For today’s 21 Daring Days writing task — the fourth — I’m to share with you ‘a story about a smell that means something to you (from your past or present’.

Calamine.

Just forming the word in my head unleashes a cascade of memories, a tapestry of emotions, all of them driven by one very distinctive smell.

Actually, I think I’m a little in love with calamine lotion and its heady mix of zinc and ferric oxides. I have been known to pour some of this strange vivid pink liquid onto a ball of cotton wool and just stand there sniffing it in some sort of a daze before putting it to good use.

And it’s been put to good use a lot, down the years.

With Irish forebears on both sides of my family, the odds were fairly high that I’d emerge with one shade of pale Celtic skin or another. The sort that burns at the first hint of a watery sun and produces so many freckles that, if you live long enough (and I have), they eventually pretty much join up.

So it made perfect sense for my parents to head for the Med every summer, somewhere nice and hot with cloudless skies and plenty of glorious sea to bounce back the rays onto their dazzlingly white daughter.

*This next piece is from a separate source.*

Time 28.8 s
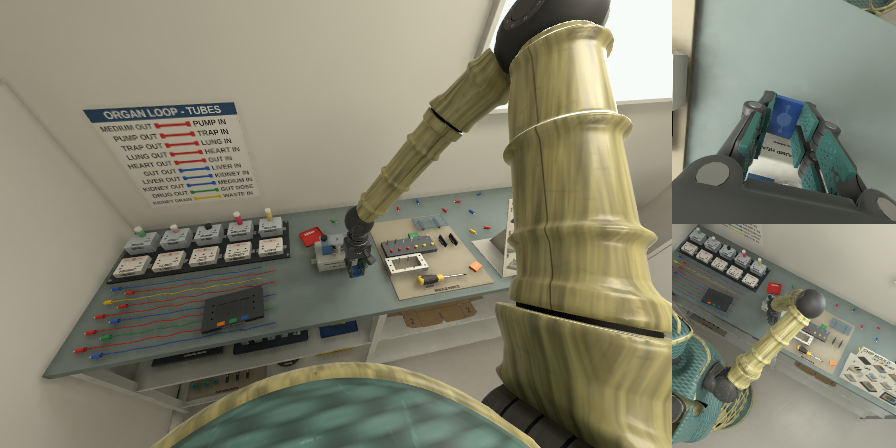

To be fair, my mother — who had wisely focused on her French father’s genes and just had to wave briefly at the sun to tan — did her best to protect me. We travelled with an assortment of creams and t-shirts and hats, but I still always seemed to end up with some part of me turning a compelling shade of lobster. At which point, out came the calamine lotion and cotton wool, carefully trundled across Europe in anticipation of this very moment.

The bottles were all glass back then — in fact, it’s good to see that they mostly still are — and some of the ones nestling in my amongst my earliest memories even had cork stoppers which had to be carefully eased and wiggled out with a gentle squeaky pop.

My mother would start with the ritual bottle shaking — calamine creates a very distinctive glug when agitated. Next would come the pouring to saturate a lump of cotton wool. All the while I lay still on my holiday bed, nervously anticipating the coldness of contact. Then, as Mum painstakingly dabbed away at me until whichever bit I’d managed to fry was covered, my head would be slowly annexed by the lotion’s astringent yet comforting smell.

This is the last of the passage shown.